AI Reaches Silver-Medal Level at This Year’s Math Olympiad

During the 2024 International Mathematical Olympiad, Google DeepMind debuted an AI program that can generate complex mathematical proofs

While Paris was preparing to host the 33rd Olympic Games, more than 600 students from nearly 110 countries came together in the idyllic English town of Bath in July for the International Mathematical Olympiad (IMO). They had two sessions of four and a half hours each to answer six problems from various mathematical disciplines. Chinese student Haojia Shi took first place in the individual rankings with a perfect score. In the rankings by country, the team from the U.S. came out on top. The most noteworthy results at the event, however, were those achieved by two machines from Google DeepMind that entered the competition. DeepMind’s artificial intelligence programs were able to solve a total of four out of six problems, which would correspond to the level of a silver medalist. The two programs scored 28 out of a possible 42 points. Only around 60 students scored better, wrote mathematician and Fields Medalist Timothy Gowers, a previous gold medalist in the competition, in a thread on X (formerly Twitter).

To achieve this impressive result, the DeepMind team used two different AI programs: AlphaProof and AlphaGeometry 2. The former works in a similar way to the algorithms that mastered chess, shogi and Go. Using what is called reinforcement learning, AlphaProof repeatedly competes against itself and improves step-by-step. This method can be implemented quite easily for board games.
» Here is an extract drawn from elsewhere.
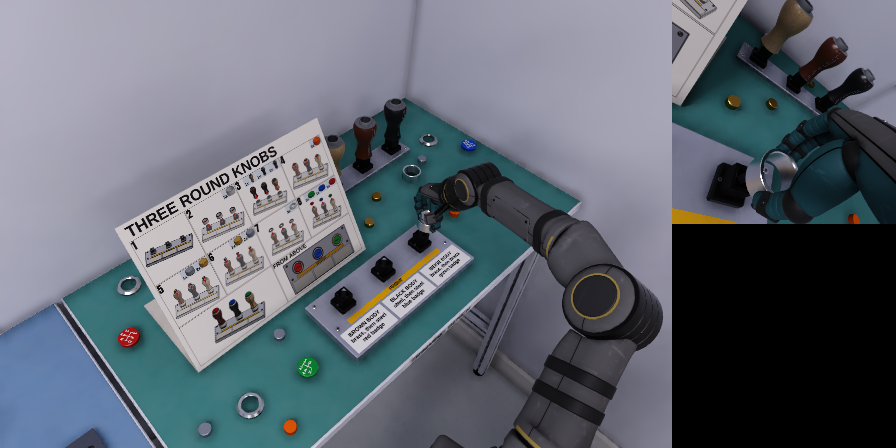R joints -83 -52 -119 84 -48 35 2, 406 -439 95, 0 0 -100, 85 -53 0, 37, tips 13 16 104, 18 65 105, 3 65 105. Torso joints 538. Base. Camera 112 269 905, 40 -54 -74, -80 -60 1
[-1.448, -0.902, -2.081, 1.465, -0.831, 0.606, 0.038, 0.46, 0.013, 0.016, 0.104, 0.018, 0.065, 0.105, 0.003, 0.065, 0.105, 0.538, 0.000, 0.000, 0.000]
The AI executes several moves; if these do not lead to a win, it is penalized and learns to pursue other strategies.

To do the same for mathematical problems, however, a program must be able not only to check that it has solved the problem but also to verify that the reasoning steps it took to arrive at the solution were correct. To accomplish this, AlphaProof uses so-called proof assistants—algorithms that go through a logical argument step-by-step to check whether answers to the problems posed are correct. Although proof assistants have been around for several decades, their use in machine learning been constrained by the very limited amount of mathematical data available in a formal language, such as Lean, that the computer can understand.

## On supporting science journalism

If you’re enjoying this article, consider supporting our award-winning journalism by subscribing. By purchasing a subscription you are helping to ensure the future of impactful stories about the discoveries and ideas shaping our world today.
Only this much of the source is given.